He brushed off his wife’s helping hand and walked, a little unsteadily, out of the room. Madame Timori looked at the two policemen. ‘We’ve been through a lot this past week, as you’ve probably read.’

And it hasn’t put a hair of your head out of place, Malone thought. Surviving a two-day siege of their palace, then a successful, though not bloody, coup, seemed hardly to have fazed her at all. Exile, however, might do that.

‘You may have to go through a lot more, Madame. This may not be the last attempt on the President’s life. Or on yours,’ he added and waited for the effect of the remark.

She did not flinch. ‘I’ve had three attempts on my life in the past three years. One gets used to it.’ It was bravado, but Malone had to admire it. ‘I suppose we were careless this evening. One just doesn’t expect assassination attempts in Australia. Except character assassination,’ she added with a smile that would have cut a thousand throats. ‘Now, is there anyone else you’d like to question?’

She had taken charge of the investigation. Malone grinned inwardly: Lisa would enjoy the police gossip in bed tonight. If he got to bed … ‘Anyone you’d care to suggest?’

Madame Timori gave him a look that would have demoted him right back to cadet if she’d had the authority. ‘The household staff?’

‘I think we can leave them till last. I’d like to talk to the staff you brought with you from Palucca. They’d know more about your enemies.’ He was treading on dangerous ground. He was aware of the warning waves coming out of Kenthurst, the Canberra man. You’re dealing with a Federal Government guest, a personal friend of the Prime Minister. ‘That is, if you don’t mind, Madame?’

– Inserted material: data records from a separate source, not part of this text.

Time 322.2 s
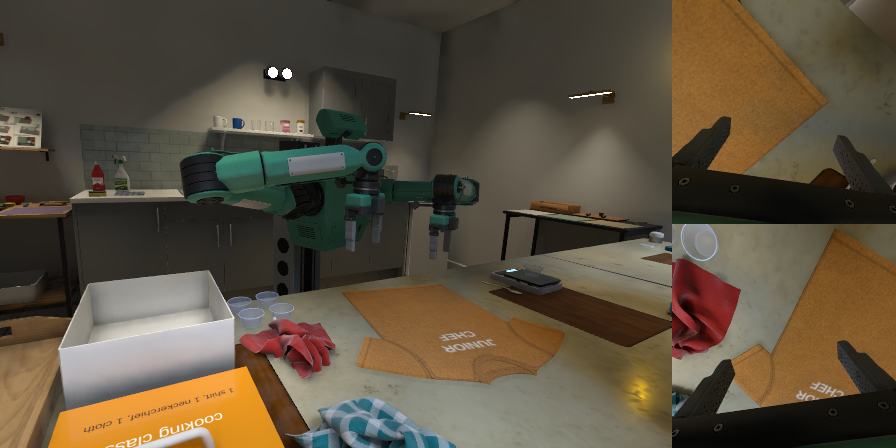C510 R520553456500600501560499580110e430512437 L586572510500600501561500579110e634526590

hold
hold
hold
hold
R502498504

‘You mean am I going to claim diplomatic immunity for them?’

‘I don’t think they’d want that. Not if they want to know who is trying to kill their President.’ Even if he’s only an ex-President now.

‘You sound so efficient, Inspector. So unlike our own police back home. I suppose, then, you should start with Sun Lee.’

Sun Lee was the President’s private secretary, a Chinese in his mid-forties with a skin as smooth as jade and eyes like black marbles. He was just as cold as both those stones. ‘I have nothing to tell you, Inspector.’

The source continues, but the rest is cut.